Do Money Orders Have Dates on Them?
Understand the core elements of money orders, from their essential characteristics to factors affecting their validity.
Understand the core elements of money orders, from their essential characteristics to factors affecting their validity.
Money orders generally include an issue date, indicating when the financial instrument was created. While they typically do not have a hard expiration date, the passage of time can lead to a reduction in their value due to service fees or the funds eventually being turned over to the state.
A money order prominently displays an issue date, which marks the day it was purchased and activated. This date is usually located on the front of the money order, often near the amount or the issuer’s details. Unlike personal checks, which may become stale-dated, most money orders do not have a strict expiration date printed on them, meaning they technically remain valid indefinitely. However, this does not imply that their full value is guaranteed indefinitely.

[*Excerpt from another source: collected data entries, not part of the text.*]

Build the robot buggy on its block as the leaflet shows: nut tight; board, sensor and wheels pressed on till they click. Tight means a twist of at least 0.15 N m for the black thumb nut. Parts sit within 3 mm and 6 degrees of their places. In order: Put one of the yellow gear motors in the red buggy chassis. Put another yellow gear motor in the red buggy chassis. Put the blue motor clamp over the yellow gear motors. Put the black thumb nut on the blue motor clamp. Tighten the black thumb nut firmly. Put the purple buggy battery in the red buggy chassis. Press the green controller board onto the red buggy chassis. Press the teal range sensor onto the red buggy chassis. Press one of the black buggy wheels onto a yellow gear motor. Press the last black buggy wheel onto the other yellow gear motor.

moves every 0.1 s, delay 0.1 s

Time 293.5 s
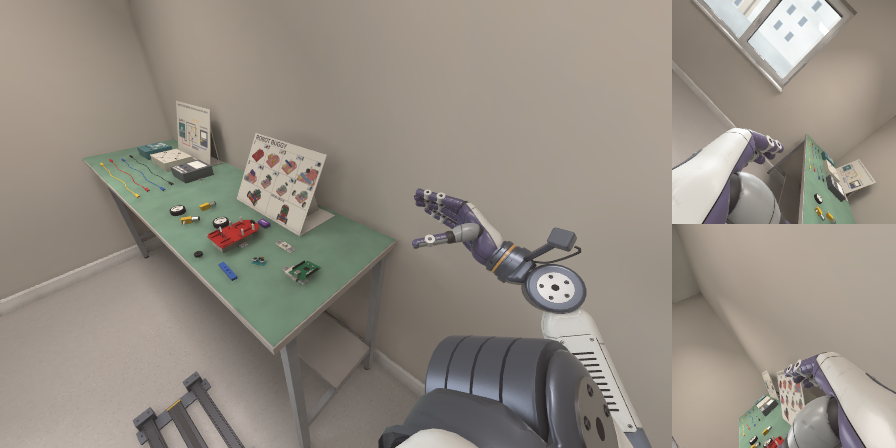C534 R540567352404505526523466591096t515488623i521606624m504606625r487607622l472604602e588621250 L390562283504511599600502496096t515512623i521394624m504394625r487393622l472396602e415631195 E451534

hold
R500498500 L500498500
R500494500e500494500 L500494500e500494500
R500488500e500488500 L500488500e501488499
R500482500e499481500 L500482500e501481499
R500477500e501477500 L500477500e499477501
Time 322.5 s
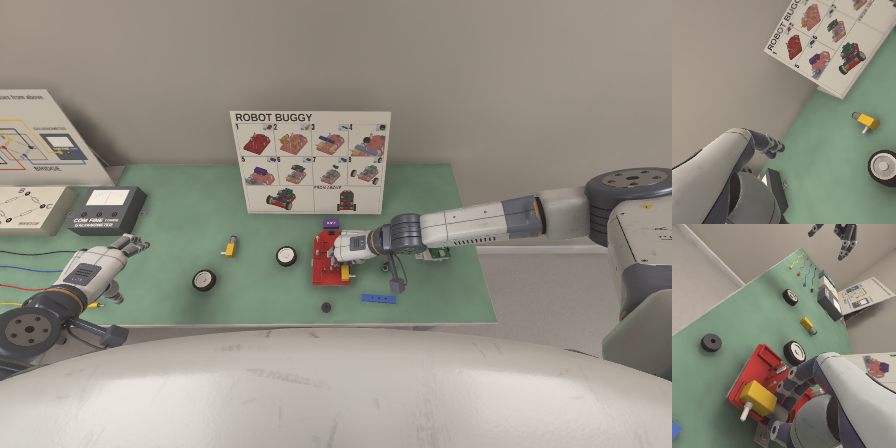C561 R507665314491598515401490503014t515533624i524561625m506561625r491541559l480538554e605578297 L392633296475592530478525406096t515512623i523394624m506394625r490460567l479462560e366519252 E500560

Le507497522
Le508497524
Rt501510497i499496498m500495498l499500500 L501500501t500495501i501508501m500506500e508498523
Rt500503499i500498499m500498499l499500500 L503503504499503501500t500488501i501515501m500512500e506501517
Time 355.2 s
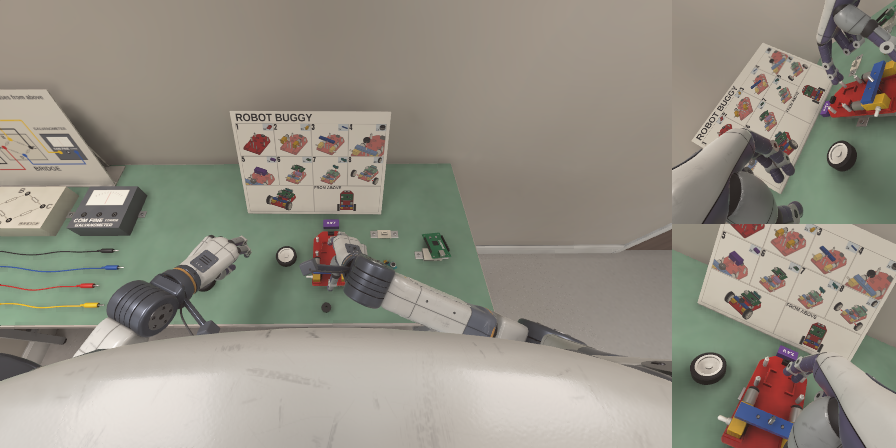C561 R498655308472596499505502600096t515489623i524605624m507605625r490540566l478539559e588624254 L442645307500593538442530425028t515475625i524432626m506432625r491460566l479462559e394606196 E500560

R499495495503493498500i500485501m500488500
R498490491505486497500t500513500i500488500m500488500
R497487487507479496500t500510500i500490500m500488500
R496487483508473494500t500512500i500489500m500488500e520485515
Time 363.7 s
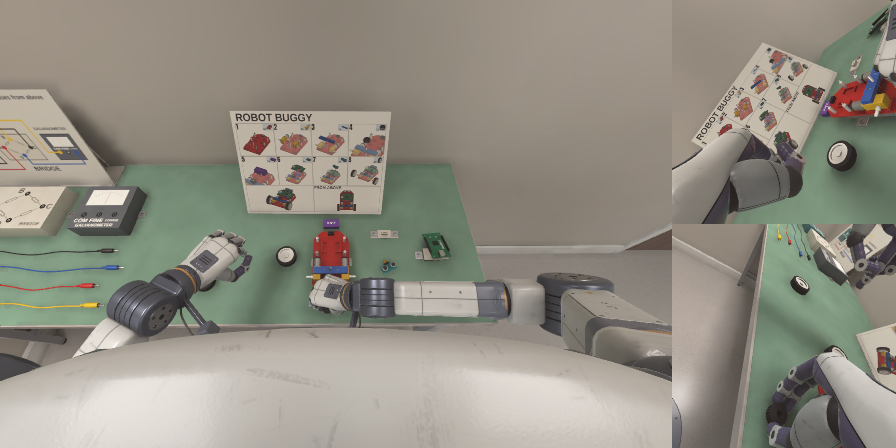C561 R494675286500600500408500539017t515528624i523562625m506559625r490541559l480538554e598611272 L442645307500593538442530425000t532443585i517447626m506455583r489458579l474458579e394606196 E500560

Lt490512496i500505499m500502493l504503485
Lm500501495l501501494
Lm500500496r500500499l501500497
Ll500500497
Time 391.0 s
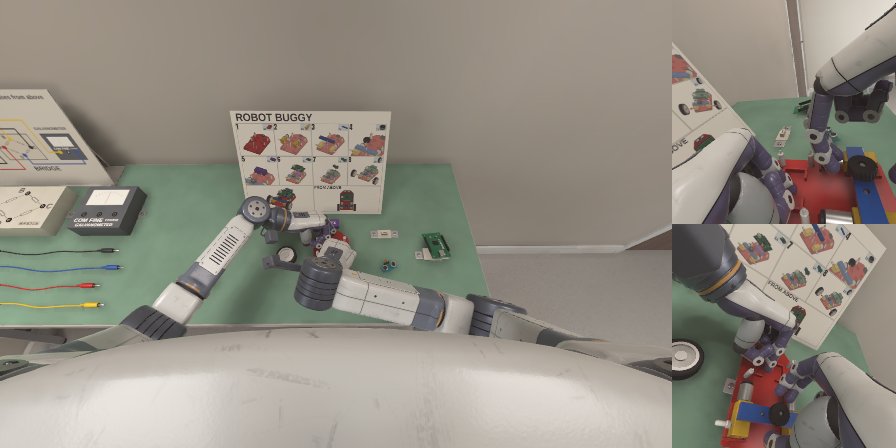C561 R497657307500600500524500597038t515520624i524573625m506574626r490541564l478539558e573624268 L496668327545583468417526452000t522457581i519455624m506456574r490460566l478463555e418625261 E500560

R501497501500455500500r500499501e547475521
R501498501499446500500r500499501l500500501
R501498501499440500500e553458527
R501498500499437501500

While a money order may not expire, many issuers begin to deduct non-refundable service charges if the money order remains uncashed or undeposited for an extended period, typically ranging from one to three years after the issue date. For instance, an issuer might impose a monthly service fee of around $2 after one to three years of inactivity, which directly reduces the money order’s principal value. United States Postal Service (USPS) money orders are an exception, as they do not expire or accrue such fees over time, preserving their full value regardless of when they are cashed.
The issue date on a money order is used for tracking and verification. It serves as a starting point for any dormancy periods that may apply, which can lead to the assessment of service fees. If a money order remains uncashed for a specified period, typically ranging from one to seven years depending on the issuer and state regulations, it can be deemed dormant. Once considered dormant, the issuer may begin deducting service fees from the money order’s value, which can significantly reduce the amount the recipient receives. This reduction directly impacts the final amount received by the payee.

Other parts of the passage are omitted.